Служба Ростопчина при императоре Павле неопровержимо убеждает, что она не заключалась в одном раболепном повиновении. Известно, что он в важных случаях оспаривал с смелостью и самоотвержением, доведенными до последней крайности, мнения и предположения императора, которого оспаривать было дело нелегкое и небезопасное. Вероятно, бывали у него и тогда минуты, когда дело шло о сожжении кораблей своих, как позднее о сожжении Москвы; но решимость никогда не изменяла ему, когда была вызываема обстоятельствами и тем, что он признавал долгом чести и совести. Благодарность и преданность, которые сохранил он к памяти благодетеля своего (как всегда именует он императора Павла, хотя впоследствии и лишившего его доверенности и благорасположения своего) показывают светлые свойства души его. Благодарность к умершему, может быть, доводила его и до несправедливости к живому. Нередко в суждениях его о императоре Александре отзываются горечь и суровость, которые производят прискорбное впечатление. Вообще, нечего сказать, не был он ни оптимист, ни благоволителен к людям. Мольер нашел бы в нем Альцеста своего. Уже в молодости пробивалось презрение его к людям. Чем далее углублялся он в жизнь и в сообщество или, скорее, в столкновение с людьми, тем более росло во всеоружии своем и резче выражалось это прискорбное и, можно сказать, болезненное свойство. Презрение к людям, то есть к подобным себе, может быть недуг наносный, которым заражаешься от пагубного прикосновения к другим; но может быть оно недуг и внутренний, спорадический, самородный: тогда зарождается он от внутреннего разлада, от того, что человек более или менее недоволен сам собою. Избыток собственного неудоволь-счшя разливается на других. Этим вымещаешь на других, с больной головы на здоровую, чувство скорби и досады на себя.

Карамзин сказал:
Кто в мире и любви умеет жить с собою.
Тот радость и любовь во всех странах найдет.

Эти два стиха прозрачно вылились из чистой безмятежной души.
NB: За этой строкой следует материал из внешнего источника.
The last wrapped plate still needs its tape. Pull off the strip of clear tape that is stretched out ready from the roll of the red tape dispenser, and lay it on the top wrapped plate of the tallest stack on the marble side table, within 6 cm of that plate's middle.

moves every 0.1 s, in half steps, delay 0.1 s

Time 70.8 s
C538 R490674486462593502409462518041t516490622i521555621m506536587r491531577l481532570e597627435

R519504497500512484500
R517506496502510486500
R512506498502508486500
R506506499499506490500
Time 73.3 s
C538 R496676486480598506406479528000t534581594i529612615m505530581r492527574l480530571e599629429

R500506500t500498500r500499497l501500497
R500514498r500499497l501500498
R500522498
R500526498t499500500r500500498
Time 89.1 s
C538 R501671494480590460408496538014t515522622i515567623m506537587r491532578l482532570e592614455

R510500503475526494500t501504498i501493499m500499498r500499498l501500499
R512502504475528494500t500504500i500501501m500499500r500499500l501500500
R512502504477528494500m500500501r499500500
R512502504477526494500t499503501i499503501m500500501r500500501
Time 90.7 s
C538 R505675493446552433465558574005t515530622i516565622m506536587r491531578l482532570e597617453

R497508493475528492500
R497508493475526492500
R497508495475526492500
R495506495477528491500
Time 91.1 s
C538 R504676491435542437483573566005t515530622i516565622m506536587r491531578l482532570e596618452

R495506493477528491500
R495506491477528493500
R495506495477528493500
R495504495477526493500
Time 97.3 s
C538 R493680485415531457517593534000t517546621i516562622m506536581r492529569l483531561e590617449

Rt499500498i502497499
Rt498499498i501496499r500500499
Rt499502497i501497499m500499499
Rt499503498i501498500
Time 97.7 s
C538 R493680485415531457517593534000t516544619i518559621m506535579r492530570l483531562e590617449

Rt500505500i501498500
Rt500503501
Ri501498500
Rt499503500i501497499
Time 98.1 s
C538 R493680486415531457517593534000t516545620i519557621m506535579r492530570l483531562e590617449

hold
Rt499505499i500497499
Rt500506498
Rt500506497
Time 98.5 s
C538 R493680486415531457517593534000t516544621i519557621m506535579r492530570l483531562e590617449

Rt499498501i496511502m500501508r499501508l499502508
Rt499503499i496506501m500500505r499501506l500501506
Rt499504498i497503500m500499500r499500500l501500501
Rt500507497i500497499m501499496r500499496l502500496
При всем уважении ко многим личным достоинствам Ростопчина позволю себе сказать, что именно этого мира, этой любви в нем, вероятно, и не было. Правда и то, что жизнь одного не походит на жизнь другого. Карамзин вел жизнь философическую: Ростопчин боевую, и такую боевую, которая далеко оставляет за собою ратную жизнь на полях сражений. Нравственная борьба с людьми, событиями и тайными враждебными силами на поприще придворной жизни и государственной деятельности тягостнее всякой физической и телесной борьбы. Это школа, в которой можно приобрести много мужества и опытности, но можно растратить в ней и много из своих внутренних сокровищ. Эта школа великая наставница, но не редко и великая возмутительница.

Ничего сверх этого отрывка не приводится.